Oriel Ross married George Poulett, 8th Earl Poulett on 21 June 1935; they were divorced in 1941.

In 1938 she appeared in various productions: A Midsummer's Dream at Regent's Park; Helen in Troilus and Cressida at the Westminster Theatre; On a Summer Day at the Torch Theatre; Touchwood at the "Q" & Embassy Theatre; Alonzo MacTavish at the radio; and as Isolda in the television film Tristan and Isolda. In 1941 she appeared as Lady Willoughby in the British anti-Nazi thriller "Pimpernel" Smith produced and directed by its star Leslie Howard. In 1946 she appeared as Queen Isabella of Castile in the drama television film The Man with the Cloak Full of Holes.

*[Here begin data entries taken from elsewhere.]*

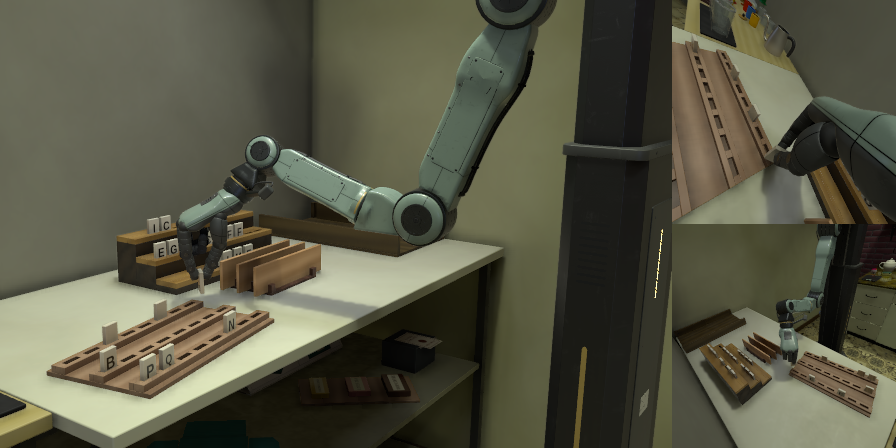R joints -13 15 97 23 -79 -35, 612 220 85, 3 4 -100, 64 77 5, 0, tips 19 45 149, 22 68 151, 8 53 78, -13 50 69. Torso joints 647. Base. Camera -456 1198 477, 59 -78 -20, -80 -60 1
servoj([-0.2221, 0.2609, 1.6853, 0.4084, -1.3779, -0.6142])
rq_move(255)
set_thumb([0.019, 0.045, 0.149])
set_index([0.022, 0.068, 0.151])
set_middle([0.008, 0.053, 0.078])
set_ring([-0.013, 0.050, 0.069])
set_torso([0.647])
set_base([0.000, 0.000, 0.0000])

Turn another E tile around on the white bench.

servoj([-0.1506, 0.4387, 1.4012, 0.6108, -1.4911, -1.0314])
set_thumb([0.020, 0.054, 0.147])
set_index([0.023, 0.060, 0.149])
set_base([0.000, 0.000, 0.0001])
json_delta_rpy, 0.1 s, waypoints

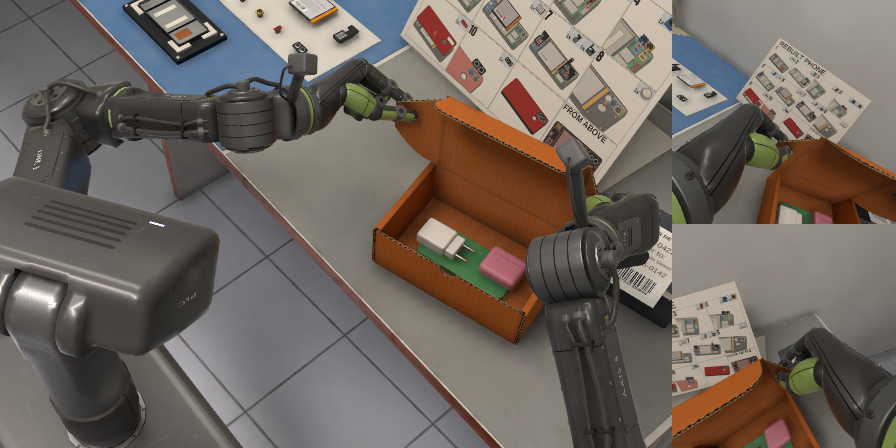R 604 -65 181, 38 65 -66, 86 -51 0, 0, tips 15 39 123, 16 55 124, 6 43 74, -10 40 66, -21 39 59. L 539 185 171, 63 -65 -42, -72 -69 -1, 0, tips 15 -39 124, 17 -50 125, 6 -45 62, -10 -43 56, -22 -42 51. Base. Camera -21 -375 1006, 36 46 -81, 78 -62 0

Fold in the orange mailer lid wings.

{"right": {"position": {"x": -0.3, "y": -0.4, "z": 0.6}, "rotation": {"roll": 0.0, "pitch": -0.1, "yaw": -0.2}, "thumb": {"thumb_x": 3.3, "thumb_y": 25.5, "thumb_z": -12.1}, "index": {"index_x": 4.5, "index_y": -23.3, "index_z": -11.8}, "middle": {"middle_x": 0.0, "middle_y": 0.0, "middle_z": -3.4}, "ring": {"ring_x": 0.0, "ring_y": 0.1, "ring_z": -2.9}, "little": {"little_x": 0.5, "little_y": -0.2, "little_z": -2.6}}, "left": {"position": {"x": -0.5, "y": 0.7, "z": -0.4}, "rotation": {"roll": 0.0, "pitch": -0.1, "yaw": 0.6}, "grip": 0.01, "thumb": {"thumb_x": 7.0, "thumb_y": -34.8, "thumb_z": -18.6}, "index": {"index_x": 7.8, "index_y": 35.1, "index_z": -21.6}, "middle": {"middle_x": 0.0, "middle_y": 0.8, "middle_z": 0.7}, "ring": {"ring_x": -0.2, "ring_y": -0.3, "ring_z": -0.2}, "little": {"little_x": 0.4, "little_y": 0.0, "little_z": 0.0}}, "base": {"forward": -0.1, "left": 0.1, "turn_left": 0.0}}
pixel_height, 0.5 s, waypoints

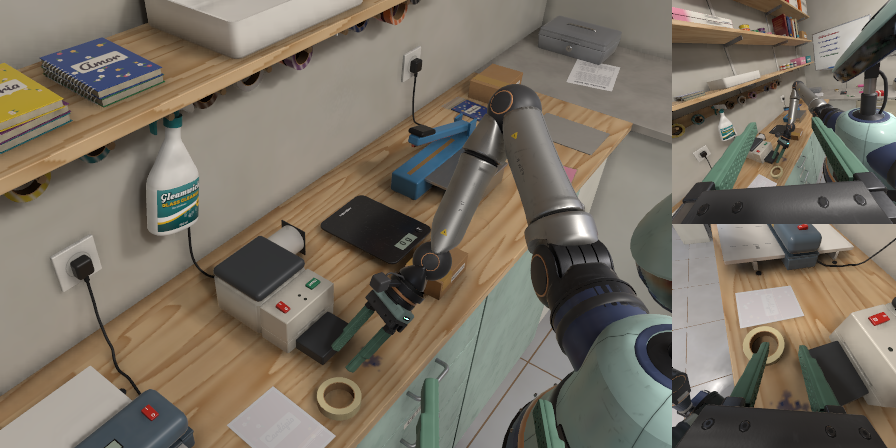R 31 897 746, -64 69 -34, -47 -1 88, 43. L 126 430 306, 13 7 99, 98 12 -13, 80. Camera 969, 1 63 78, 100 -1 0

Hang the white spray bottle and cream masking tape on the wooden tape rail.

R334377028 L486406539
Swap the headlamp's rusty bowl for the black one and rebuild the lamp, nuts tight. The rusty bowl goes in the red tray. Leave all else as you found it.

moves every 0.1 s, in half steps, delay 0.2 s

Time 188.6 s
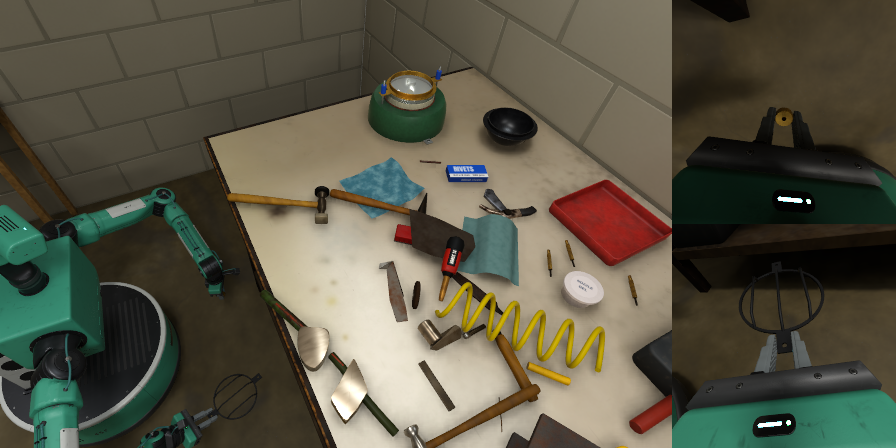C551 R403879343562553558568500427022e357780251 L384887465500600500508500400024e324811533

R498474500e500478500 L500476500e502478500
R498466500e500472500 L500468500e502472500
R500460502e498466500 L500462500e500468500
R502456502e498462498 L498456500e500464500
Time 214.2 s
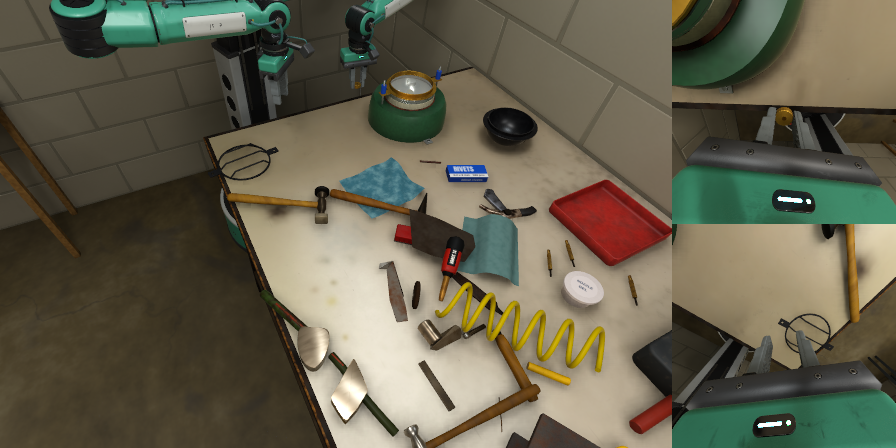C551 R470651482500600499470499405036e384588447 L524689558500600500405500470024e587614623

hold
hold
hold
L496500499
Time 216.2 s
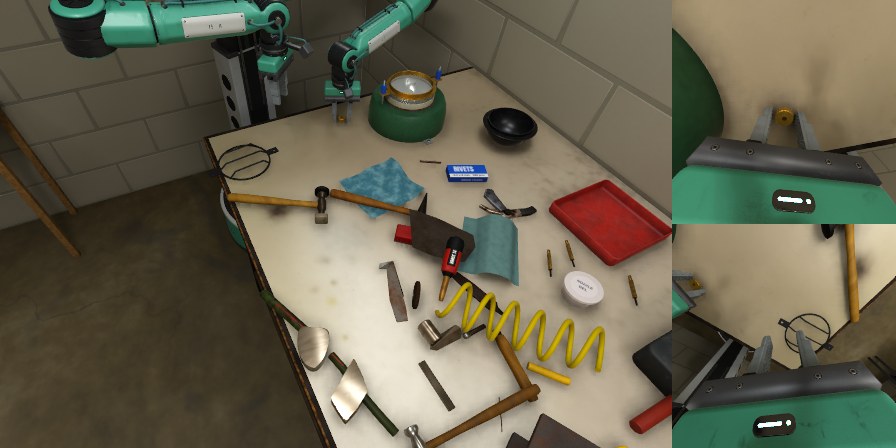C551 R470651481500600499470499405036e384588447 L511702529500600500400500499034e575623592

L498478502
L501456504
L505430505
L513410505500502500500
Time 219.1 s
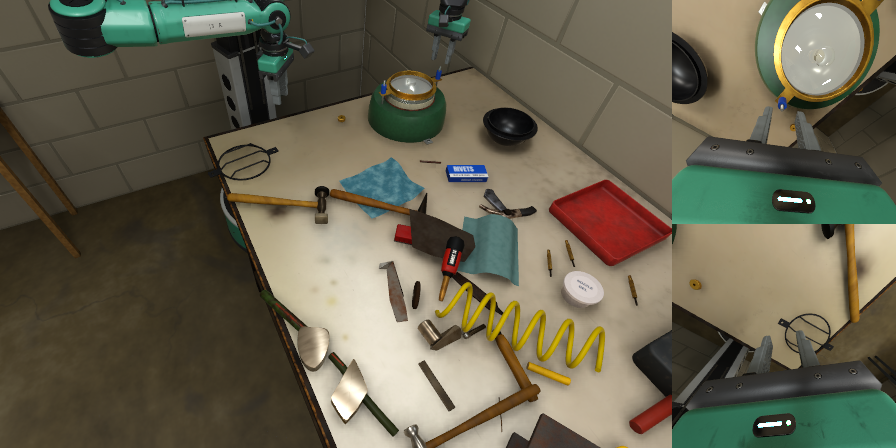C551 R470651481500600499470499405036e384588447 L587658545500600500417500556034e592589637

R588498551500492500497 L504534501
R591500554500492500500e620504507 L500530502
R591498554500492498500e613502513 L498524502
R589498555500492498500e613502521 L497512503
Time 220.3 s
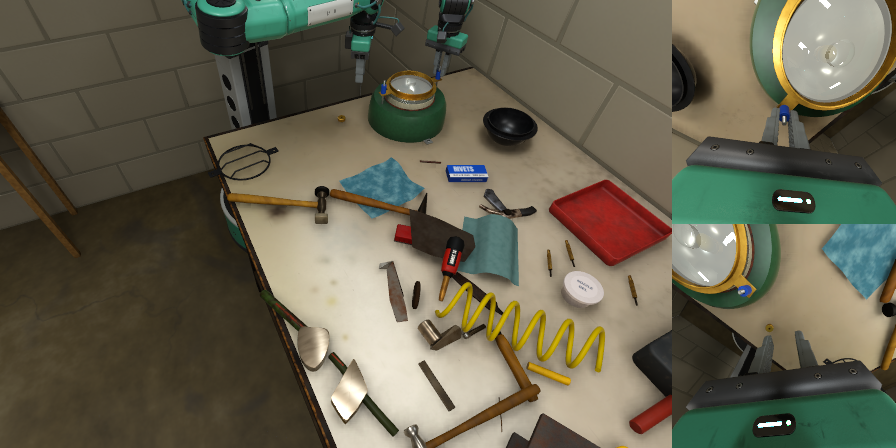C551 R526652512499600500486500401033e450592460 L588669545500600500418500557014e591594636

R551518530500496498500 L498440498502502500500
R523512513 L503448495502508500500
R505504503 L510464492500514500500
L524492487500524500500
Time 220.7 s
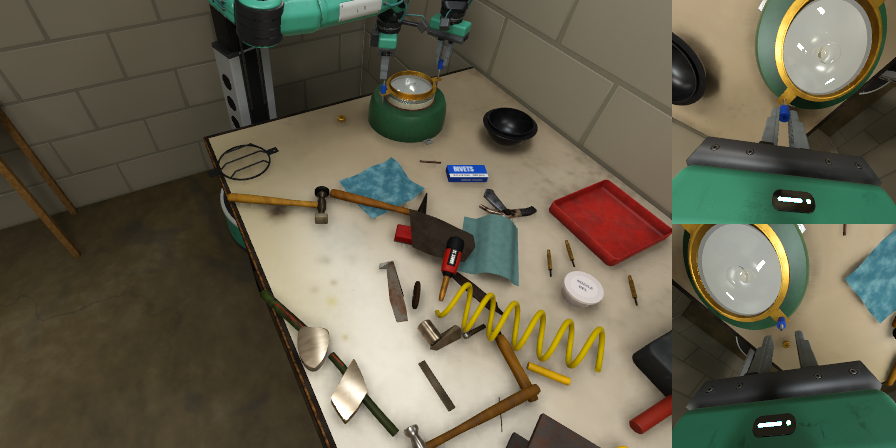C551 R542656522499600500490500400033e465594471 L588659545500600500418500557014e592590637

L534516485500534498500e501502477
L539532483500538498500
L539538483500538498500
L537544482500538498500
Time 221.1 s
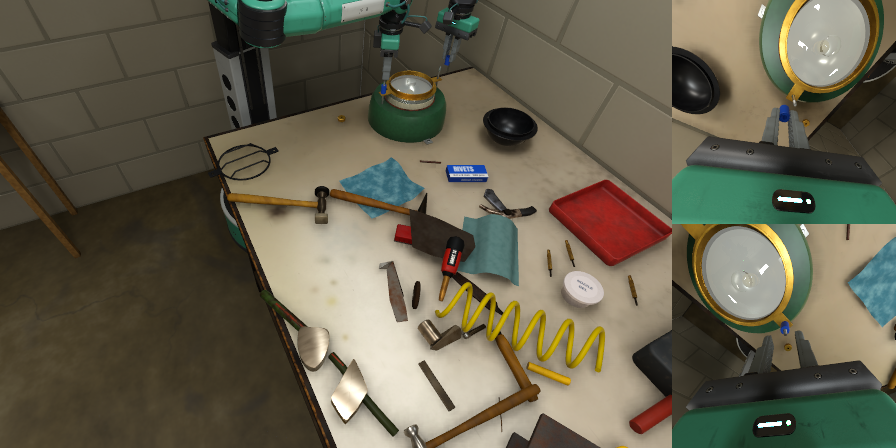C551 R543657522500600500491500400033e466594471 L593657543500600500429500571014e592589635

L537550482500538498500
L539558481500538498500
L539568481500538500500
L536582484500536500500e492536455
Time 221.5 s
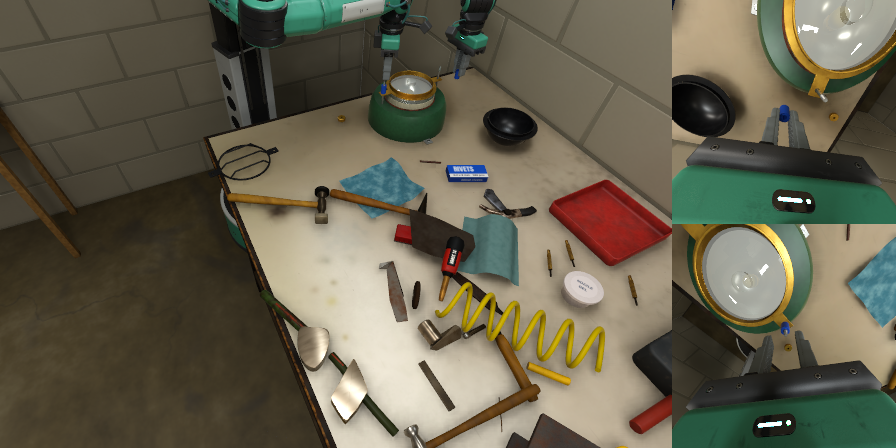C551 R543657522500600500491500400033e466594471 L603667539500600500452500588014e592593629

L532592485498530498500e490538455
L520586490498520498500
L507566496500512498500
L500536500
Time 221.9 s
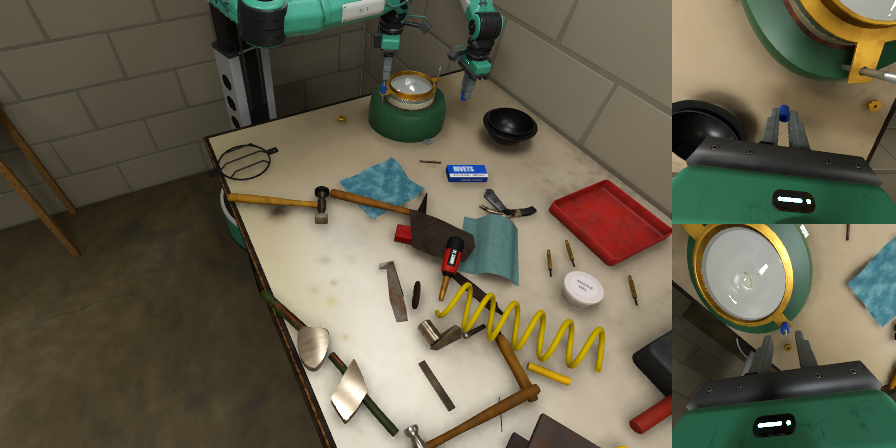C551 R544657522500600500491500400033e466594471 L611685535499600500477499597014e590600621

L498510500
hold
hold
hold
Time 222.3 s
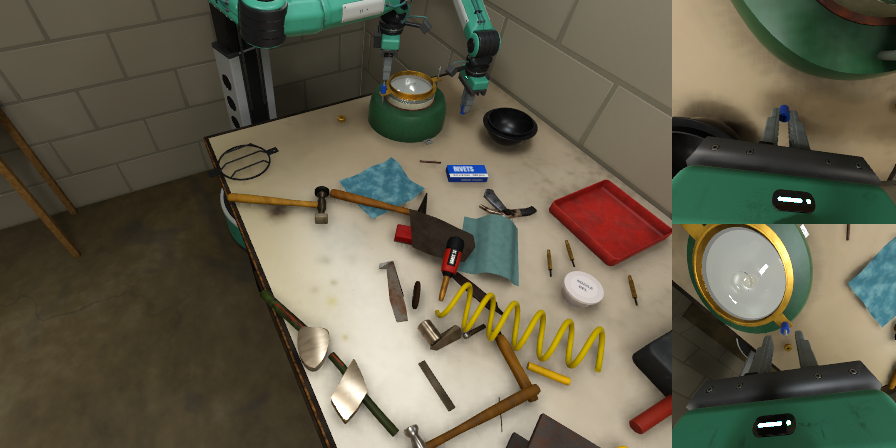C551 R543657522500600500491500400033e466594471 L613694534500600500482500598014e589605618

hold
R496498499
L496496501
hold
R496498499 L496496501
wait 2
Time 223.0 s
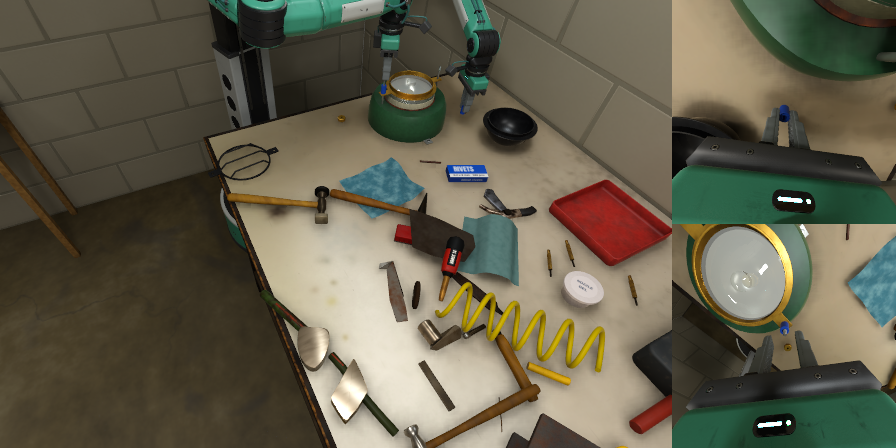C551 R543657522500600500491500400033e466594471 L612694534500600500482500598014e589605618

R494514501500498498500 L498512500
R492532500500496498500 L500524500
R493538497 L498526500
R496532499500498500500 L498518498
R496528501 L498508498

In 1952 she appeared as Madame in the first play presented in French by the Institute of Contemporary Arts, The Maids, directed by Peter Zadek.

In the 1940s actor Henry Kendall rented a maisonette in the house she owned in Ebury Street.

Ross was a talented amateur artist, making line drawings of friends and colleagues such as Jacob Epstein, the actors Elsa Lanchester and Ernest Thesiger, the gallery owner Arthur Jeffress and the composer Constant Lambert. Seven of her drawings are in the collection of the National Portrait Gallery.

She died on 20 October 1994 in Hoxne, Suffolk.